Minister for Food and Civil Supplies, Kerala
- In office 24 May 1982 – 25 March 1987
- Preceded by: E. Chandrasekharan Nair
- Succeeded by: E. Chandrasekharan Nair

Minister for Education, Kerala
- In office 27 April 1977 – 27 October 1978
- Preceded by: C. H. Mohammed Koya
- Succeeded by: C. H. Mohammed Koya

Minister for Social Welfare, Kerala
- In office 27 April 1977 – 27 October 1978

Member of Kerala Legislative Assembly
- In office 1970–1977
- Preceded by: Chakkiri Ahammed Kutty
- Succeeded by: C. H. Mohammed Koya
- Constituency: Malappuram
- In office 1977–1979
- Preceded by: Syed Umar Bafaqi
- Succeeded by: E. Ahamed
- Constituency: Tanur
- In office 1980–1982
- Preceded by: C. H. Mohammed Koya
- Succeeded by: P. K. Kunhalikutty
- Constituency: Malappuram
- In office 1982–1987
- Preceded by: P. T. Kunju Kutty
- Succeeded by: K. Moideen Kutty Haji
- Constituency: Tirur
- In office 1991 – 22 April 1994
- Preceded by: C. P. Kunhalikutty Keyi
- Succeeded by: A. K. Antony
- Constituency: Tirurangadi

Personal details
- Born: 9 March 1925 Kottakkal
- Spouse: A. P. Khadeeja Beevi
- Children: Four sons, two daughters

= U. A. Beeran =

Indian politician

U. A. Beeran (9 March 1925 – 31 May 2001) was an Indian politician from Kottakkal, Malappuram, Kerala, India. Beeran was affiliated with the Indian Union Muslim League and later joined with the Indian National League. Beeran served as Minister in the Government of Kerala.

== Life ==
U.A. Beeran, was born in Kottakkal, India on 9 March 1925.

After serving in the Indian Army during the 1940s, and later working in a British engineering firm in Bombay in the early 1950s, he joined the Muslim League and became its Kozhikode District Secretary. Beeran eventually became State Secretary. He became elected to the Assembly in 1970, 1977, 1980, 1982 and 1991 as a Muslim League candidate.

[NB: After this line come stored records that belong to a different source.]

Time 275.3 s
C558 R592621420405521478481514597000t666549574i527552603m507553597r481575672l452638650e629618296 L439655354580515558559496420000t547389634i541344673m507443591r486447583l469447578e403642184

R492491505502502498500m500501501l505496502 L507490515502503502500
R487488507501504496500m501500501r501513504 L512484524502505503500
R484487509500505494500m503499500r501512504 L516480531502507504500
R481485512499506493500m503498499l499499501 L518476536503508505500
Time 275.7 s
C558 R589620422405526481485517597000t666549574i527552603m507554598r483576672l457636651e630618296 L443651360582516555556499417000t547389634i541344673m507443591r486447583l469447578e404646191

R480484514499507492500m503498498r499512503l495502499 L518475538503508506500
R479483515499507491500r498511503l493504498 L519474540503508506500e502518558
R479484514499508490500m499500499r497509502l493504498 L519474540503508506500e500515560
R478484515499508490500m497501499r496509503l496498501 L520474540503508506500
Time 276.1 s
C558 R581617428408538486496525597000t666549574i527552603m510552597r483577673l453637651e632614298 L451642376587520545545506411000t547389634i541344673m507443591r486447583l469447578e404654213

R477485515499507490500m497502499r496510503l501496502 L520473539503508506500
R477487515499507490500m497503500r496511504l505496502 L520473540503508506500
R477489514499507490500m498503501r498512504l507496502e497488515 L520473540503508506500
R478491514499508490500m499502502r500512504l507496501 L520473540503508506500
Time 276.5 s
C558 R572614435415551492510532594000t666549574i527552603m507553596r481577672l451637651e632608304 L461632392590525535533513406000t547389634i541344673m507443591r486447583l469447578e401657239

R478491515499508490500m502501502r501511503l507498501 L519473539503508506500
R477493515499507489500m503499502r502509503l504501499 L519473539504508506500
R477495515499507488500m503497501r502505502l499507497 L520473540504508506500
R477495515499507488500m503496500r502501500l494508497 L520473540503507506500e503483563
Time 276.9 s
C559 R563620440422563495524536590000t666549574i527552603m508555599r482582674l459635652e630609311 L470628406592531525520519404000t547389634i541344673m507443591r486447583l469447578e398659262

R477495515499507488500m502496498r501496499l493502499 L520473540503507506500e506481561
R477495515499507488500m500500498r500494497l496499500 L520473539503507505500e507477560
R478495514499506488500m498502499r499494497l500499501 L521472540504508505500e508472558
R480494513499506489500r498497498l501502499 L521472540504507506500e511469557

Beeran served as the Minister for Education and Social Welfare from 27 January 1978, to 3 November 1978, in the Ministry headed by A.K. Antony. Beeran served again, from 24 May 1982, to 25 March 1987, as the Minister for Food and Civil Supplies in the Ministry headed by K. Karunakaran.

Beeran has served as Director of State Co-Operative Bank, and Chairman of Kerala Fishermen Welfare Corporation. He was also a former Sub-Editor and Asst. Editor of "Chandrika" and writer, authoring "Arab World and Europe" as well as publishing other books and articles. Beeran had also served for sometime as State Executive Member, "All Kerala Sahitya Parishad".

U.A. Beeran died on 31 May 2001. The Kerala Assembly paid homage to him on 5 July 2001.